What are the implications of frailty and multimorbidity in middle-aged and older people with type 2 diabetes?
Frailty and multimorbidity are common in type 2 diabetes (T2D), including people <65 years. Guidelines recommend adjustment of treatment targets in people with frailty or multimorbidity, however guidelines do not differentiate these two related states. It is unclear how recommendations to adjust treatment targets in people with frailty or multimorbidity should be applied to different ages.

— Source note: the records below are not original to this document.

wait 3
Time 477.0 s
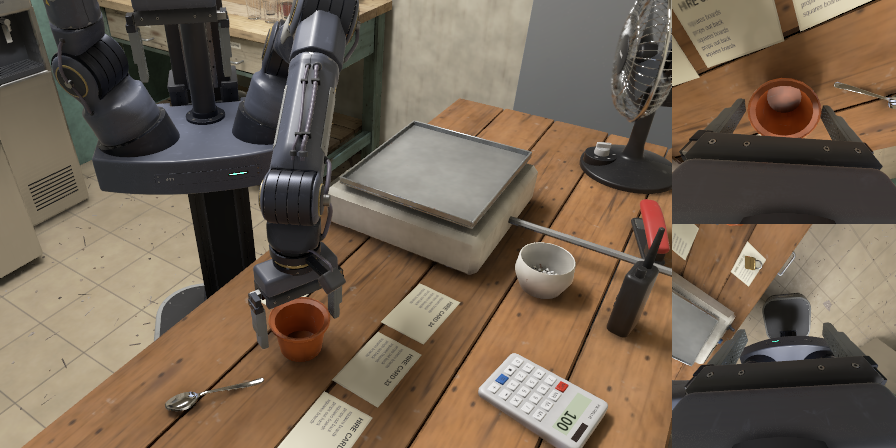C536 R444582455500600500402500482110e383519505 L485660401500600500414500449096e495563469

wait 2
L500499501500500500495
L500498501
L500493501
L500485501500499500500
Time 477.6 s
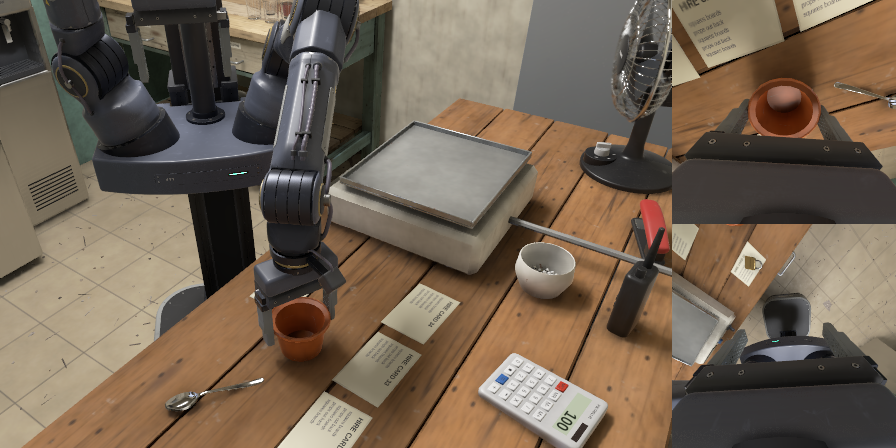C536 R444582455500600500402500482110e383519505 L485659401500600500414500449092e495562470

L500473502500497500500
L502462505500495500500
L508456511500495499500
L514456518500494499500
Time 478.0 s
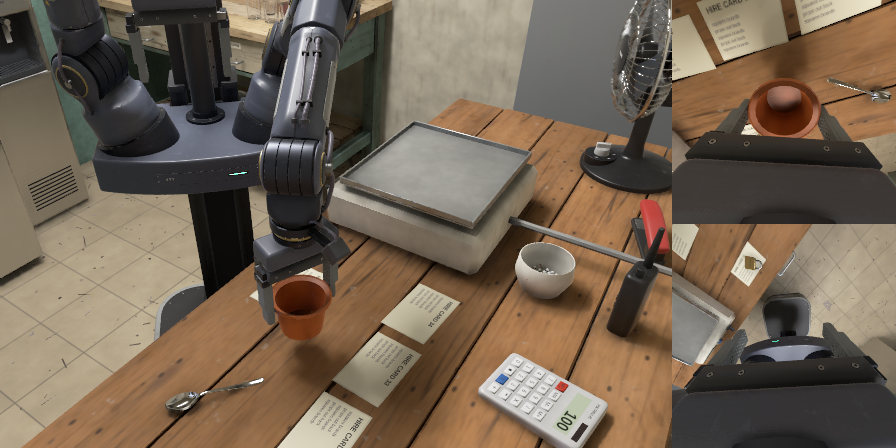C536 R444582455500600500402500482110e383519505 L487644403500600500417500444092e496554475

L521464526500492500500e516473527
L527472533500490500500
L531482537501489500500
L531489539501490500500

It is also not known if the relationship between HbA1c and outcomes is similar in people with and without frailty. We assess implications of frailty/multimorbidity in middle/older-aged people with T2D.
Analysis of UK Biobank participants (n=20,566) with T2D aged 40-72 years comparing two frailty measures (frailty phenotype and frailty index) and two multimorbidity measures (Charlson comorbidity index and a simple count of 40 long-term conditions (LTCs)). Outomes: mortality (all-cause, cardiovascular- and cancer-related mortality), Major Adverse Cardiovascular Event (MACE), hospitalization with hypoglycaemia or fall/fracture.
Measure choice influenced the population identified: 42% of participants were identified as frail/multimorbid by at least one measure; only 2.2% were identified by all four measures. Both frailty and multimorbidity, by all measures, were prevalent throughout the age range studied. Each measure was associated with mortality, MACE, hypoglycaemia and falls. The absolute 5-year mortality risk was higher in older versus younger participants with a given level of frailty (e.g. 1.9%, and 9.9% in men aged 45 and 65, respectively, using frailty phenotype) or multimorbidity (e.g. 1.3%, and 7.8% in men with 4 LTCs aged 45 and 65, respectively). Using frailty phenotype, the relationship between higher HbA1c and mortality was stronger in frail compared with pre-frail or robust participants.
Both frailty and multimorbidity, regardless of measure used, identify people at greater risk of mortality, cardiovascular events, and hypoglycaemia. However, among younger people the absolute mortality risk remained low even among the most frail groups. While these findings support calls to embed identification of both multimorbidity and frailty within routine diabetic reviews, care should be taken to assess risk and appropriate treatment targets at an individual level. This assessment should reflect patients’ age, measure used to identify frailty or multimorbidity, as well as other other risk factors. Clinicians should actively identify frailty and multimorbidity in people with type 2 diabetes and tailor management (particularly glycaemic control) to the individual risk and needs of the patient.